TLDR
- Solana has dropped over 25% from its July peak of $206, now trading around $162
- Key support zones identified at $160, $140-$136, and $120
- Reaccumulation interest spotted near $136-$148 range from institutional buyers
- Short-term targets between $172-$175 with strong resistance at $180-$185
- Despite near-term weakness, experts predict potential return to $200-$300 by late 2025
Solana has experienced a significant downturn after reaching impressive heights last month. Currently trading at $162, SOL has fallen more than 25% from its July peak of $206, wiping out a large portion of recent gains. The drop has reduced Solana’s market cap to approximately $90 billion.
The decline comes after a strong July performance when Solana reached the $200 mark, driven by increased developer demand and new institutional interest. However, profit-taking and overall market uncertainty have erased much of these advances.
Analysts now see the coin slipping back into what they term a “value zone” where long-term investors typically place their bets.
Trading expert Autumn Riley has identified the $136-$148 range as a potential reaccumulation point. This area has historically attracted strong institutional buying interest, which could signal an opportunity for investors with a long-term outlook.
#Solana is down over 25% from the $206 level, but this might just be the setup smart money waits for.
It’s now entering a high-interest area: $136–$148.
Patience here could pay off big. pic.twitter.com/cEC0RTgOKp
— Autumn Riley (@Autumn_Rileyy) August 3, 2025
Models from Perplexity AI suggest SOL might stabilize in the $162-$165 range throughout most of August. A possible near-term rally to $172-$175 could develop if trading volume increases and market sentiment improves.
Technical Analysis Points to Consolidation
Currently, SOL is oscillating around a demand spot with technical indicators showing mixed signals.
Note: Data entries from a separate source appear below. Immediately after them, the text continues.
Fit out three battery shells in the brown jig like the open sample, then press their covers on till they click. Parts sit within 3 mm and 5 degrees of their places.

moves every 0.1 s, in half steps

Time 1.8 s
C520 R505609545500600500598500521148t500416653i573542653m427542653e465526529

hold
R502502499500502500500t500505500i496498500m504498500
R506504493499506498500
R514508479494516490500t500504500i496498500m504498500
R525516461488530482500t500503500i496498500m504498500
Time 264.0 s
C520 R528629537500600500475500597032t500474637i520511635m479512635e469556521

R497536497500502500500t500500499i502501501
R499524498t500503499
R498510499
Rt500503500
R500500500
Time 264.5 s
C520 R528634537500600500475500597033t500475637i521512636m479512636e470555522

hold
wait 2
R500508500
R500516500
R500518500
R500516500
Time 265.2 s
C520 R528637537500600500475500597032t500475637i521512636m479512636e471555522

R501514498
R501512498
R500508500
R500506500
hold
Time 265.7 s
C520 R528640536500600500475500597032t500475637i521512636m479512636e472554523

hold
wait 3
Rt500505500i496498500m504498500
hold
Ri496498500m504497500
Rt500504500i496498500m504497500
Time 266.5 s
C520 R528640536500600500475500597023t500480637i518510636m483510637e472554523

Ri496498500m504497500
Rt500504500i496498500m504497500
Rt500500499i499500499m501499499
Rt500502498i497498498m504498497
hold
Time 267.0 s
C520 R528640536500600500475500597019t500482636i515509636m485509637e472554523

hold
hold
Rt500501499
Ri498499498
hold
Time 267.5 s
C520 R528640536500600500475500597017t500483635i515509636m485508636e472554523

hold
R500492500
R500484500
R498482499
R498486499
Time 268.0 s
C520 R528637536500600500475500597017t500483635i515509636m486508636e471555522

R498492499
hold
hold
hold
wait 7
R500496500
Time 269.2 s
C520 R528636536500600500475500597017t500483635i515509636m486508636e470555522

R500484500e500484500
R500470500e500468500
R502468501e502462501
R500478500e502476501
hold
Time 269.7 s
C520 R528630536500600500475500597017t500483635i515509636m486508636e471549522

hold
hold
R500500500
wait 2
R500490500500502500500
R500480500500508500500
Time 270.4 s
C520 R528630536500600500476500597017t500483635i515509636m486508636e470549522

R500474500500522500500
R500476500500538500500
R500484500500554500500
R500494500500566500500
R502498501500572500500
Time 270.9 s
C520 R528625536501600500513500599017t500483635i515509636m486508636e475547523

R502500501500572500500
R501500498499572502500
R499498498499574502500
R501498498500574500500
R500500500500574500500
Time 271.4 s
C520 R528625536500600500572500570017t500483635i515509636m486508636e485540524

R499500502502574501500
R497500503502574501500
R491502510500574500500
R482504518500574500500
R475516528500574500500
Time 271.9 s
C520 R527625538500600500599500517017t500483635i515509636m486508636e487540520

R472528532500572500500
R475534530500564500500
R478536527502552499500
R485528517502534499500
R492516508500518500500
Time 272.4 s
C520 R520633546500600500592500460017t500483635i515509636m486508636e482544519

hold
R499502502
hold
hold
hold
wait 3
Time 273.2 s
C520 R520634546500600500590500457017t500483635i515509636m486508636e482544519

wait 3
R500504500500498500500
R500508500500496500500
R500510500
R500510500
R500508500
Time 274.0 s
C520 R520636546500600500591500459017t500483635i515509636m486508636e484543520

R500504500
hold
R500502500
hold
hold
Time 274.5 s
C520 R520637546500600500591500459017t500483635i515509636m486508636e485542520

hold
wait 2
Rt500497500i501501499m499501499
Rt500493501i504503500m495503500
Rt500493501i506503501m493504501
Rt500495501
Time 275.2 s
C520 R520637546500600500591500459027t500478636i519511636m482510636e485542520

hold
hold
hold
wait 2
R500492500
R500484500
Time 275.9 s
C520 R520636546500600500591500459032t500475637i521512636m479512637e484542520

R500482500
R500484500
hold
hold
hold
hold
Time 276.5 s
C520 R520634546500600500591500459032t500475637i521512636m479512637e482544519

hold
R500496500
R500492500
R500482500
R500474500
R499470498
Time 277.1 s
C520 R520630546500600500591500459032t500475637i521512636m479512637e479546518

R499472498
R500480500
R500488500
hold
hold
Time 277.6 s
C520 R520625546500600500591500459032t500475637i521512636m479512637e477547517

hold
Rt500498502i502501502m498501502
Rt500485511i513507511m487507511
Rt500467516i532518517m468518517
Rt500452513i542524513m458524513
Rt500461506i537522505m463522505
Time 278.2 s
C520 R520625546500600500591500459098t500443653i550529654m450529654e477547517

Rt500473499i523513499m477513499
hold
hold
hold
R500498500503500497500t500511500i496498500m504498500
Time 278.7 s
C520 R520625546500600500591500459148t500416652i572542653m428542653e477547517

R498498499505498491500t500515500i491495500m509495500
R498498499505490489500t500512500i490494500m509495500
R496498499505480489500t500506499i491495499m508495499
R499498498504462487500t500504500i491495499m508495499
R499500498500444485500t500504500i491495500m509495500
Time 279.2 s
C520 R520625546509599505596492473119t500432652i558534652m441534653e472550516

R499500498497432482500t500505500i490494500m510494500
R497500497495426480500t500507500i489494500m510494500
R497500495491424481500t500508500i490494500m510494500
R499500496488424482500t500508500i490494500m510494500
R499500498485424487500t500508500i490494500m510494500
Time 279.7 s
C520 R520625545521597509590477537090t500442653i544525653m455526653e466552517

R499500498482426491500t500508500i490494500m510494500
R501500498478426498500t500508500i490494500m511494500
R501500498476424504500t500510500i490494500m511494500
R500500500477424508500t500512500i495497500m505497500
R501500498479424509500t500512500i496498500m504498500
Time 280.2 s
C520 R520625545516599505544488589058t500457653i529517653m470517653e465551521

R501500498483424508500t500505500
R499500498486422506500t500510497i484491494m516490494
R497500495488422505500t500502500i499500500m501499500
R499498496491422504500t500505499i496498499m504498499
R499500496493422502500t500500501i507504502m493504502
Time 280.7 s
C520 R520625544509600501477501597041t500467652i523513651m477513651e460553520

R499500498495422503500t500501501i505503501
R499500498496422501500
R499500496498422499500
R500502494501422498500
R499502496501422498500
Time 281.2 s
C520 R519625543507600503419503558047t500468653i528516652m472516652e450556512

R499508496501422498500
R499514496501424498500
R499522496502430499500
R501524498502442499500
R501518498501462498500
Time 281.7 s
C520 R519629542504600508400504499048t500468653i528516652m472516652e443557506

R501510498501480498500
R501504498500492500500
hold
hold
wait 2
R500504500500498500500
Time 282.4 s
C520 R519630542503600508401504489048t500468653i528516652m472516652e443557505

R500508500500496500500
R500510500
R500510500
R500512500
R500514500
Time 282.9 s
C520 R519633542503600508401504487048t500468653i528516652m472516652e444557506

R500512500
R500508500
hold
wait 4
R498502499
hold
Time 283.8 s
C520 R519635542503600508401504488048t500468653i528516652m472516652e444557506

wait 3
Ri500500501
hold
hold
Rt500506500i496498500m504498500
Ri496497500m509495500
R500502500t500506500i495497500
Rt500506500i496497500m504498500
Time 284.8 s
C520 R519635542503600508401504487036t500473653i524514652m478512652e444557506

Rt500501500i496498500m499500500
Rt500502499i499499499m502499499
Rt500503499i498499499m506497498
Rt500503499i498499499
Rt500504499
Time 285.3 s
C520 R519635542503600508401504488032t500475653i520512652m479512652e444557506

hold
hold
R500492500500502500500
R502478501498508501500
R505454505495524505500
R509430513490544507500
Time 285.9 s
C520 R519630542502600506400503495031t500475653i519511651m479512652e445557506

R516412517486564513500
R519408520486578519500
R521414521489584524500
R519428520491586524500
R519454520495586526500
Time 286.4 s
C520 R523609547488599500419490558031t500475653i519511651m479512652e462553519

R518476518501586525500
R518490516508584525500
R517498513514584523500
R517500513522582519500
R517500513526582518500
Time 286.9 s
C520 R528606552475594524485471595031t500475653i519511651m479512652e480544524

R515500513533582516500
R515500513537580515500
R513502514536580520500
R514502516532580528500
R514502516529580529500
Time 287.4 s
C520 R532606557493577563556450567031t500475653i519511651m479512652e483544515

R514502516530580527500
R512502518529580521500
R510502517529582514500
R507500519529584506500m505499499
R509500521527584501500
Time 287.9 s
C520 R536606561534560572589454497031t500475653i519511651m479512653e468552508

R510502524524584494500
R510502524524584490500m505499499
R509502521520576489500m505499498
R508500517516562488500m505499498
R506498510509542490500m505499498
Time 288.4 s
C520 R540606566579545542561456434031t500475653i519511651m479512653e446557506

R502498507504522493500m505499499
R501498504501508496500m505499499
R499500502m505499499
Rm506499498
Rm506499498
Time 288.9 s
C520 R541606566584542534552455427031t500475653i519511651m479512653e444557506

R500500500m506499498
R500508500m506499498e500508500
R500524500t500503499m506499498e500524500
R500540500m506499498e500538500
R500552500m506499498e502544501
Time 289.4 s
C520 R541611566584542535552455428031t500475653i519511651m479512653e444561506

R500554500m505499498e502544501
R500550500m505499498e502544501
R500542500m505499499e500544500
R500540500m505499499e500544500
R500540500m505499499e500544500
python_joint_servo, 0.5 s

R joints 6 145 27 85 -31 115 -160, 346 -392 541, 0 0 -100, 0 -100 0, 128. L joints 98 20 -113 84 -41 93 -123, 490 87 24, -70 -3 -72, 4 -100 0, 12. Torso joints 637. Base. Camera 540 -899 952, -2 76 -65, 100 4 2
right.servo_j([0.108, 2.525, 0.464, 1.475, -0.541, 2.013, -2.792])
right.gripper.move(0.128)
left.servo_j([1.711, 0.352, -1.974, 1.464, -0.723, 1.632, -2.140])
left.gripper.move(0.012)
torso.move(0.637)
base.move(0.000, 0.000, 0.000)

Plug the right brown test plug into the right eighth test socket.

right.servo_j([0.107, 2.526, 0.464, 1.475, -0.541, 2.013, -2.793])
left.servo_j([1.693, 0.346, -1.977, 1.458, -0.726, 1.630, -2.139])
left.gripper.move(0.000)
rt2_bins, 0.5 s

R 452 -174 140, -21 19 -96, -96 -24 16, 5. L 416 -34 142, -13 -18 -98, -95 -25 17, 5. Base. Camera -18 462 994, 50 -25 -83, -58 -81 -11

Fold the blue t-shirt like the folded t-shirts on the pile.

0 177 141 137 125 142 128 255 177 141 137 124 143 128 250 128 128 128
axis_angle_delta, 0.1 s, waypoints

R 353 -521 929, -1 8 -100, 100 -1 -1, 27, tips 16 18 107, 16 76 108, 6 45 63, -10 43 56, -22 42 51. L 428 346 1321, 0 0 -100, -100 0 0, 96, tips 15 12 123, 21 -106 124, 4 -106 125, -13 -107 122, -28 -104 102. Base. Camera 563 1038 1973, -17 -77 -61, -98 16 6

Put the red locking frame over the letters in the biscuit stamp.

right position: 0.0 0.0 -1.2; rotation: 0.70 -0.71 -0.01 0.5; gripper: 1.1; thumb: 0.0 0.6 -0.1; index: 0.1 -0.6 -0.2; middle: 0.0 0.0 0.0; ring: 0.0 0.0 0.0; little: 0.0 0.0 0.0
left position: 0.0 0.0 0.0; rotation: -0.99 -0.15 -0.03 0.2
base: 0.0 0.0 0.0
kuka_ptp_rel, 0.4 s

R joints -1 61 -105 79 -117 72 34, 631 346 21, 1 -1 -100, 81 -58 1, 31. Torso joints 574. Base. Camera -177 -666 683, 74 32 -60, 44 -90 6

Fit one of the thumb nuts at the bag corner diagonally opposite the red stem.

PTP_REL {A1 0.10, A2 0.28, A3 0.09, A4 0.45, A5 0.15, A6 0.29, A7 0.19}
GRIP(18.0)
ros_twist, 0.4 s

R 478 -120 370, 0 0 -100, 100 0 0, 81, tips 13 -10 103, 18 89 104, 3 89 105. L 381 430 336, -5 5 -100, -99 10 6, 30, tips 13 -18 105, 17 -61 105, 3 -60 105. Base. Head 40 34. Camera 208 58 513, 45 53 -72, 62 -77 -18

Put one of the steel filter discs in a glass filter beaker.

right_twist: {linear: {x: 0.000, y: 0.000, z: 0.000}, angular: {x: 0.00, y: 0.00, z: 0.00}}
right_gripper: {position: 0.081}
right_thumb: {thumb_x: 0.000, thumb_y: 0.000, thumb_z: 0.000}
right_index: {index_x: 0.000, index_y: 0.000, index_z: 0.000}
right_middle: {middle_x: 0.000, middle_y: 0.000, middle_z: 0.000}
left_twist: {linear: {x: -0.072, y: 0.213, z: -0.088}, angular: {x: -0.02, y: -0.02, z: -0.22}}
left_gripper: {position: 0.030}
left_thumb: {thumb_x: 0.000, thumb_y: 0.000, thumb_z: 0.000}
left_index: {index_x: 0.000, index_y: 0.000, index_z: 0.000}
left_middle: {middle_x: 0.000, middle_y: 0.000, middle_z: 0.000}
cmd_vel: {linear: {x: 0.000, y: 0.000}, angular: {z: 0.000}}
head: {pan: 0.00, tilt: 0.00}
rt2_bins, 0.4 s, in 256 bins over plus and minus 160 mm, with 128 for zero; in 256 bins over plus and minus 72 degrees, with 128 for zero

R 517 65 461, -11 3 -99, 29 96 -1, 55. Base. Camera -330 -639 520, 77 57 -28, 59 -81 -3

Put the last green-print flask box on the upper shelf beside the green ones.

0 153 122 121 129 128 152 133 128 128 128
Both RSI and MACD indicators remain in neutral territory, suggesting either a potential rebound or continued selling pressure depending on upcoming catalysts.
The cryptocurrency has formed a bullish trend line with support at $165 on the hourly chart. SOL is now trading above both $162 and the 100-hour simple moving average, which some technical analysts view as a positive sign.

On the upside, SOL faces resistance near the $170 level, followed by a more substantial barrier at $172. Breaking above these levels could open the path toward $180, which represents a major resistance zone.
If SOL successfully clears the $180 resistance, it could trigger another steady increase toward the $192 level and potentially beyond.
Key Support and Resistance Levels
Several critical support zones have been identified that could determine SOL’s price trajectory in the coming weeks. These include $160, $140-$136, and $120, with the latter considered a strong support point.
If bearish momentum continues and SOL fails to hold support at $160, a drop to $140 appears likely. Many experts believe this level would attract “smart money” accumulation. However, if the price falls to $136, the pullback could extend to $120.
On the resistance side, the key levels to watch are $172, $180-$185, and the psychological $200 mark. Only a convergence of positive catalysts – such as favorable macroeconomic data or increasing decentralized application usage – would likely propel SOL back to its recent highs.
Despite the current downtrend, Solana’s long-term fundamentals remain strong. Many market observers predict that the asset could return to the $200-$300 range later in 2025, provided there is continued growth in network usage, developer engagement, and institutional investment.
Some of the more optimistic forecasts suggest SOL could reach as high as $500, though such projections depend heavily on positive market conditions and broader cryptocurrency adoption.
For now, SOL’s price action will be largely dictated by institutional flows, macroeconomic trends, developer activity, and on-chain data. The coming weeks will be crucial in determining whether Solana can regain its upward momentum or if further correction is in store.